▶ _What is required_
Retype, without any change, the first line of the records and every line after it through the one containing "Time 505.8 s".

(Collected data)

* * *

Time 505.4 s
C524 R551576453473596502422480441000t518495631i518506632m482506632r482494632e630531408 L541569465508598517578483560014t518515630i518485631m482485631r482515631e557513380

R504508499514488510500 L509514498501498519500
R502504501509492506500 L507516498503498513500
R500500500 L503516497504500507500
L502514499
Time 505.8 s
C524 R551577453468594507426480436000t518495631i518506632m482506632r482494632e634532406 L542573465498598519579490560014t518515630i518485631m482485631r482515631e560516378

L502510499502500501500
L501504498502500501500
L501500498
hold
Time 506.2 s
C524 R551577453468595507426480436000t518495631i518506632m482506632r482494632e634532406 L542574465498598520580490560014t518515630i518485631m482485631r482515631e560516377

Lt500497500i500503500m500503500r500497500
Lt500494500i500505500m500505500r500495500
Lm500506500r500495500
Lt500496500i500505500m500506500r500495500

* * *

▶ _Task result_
Time 505.4 s
C524 R551576453473596502422480441000t518495631i518506632m482506632r482494632e630531408 L541569465508598517578483560014t518515630i518485631m482485631r482515631e557513380

R504508499514488510500 L509514498501498519500
R502504501509492506500 L507516498503498513500
R500500500 L503516497504500507500
L502514499
Time 505.8 s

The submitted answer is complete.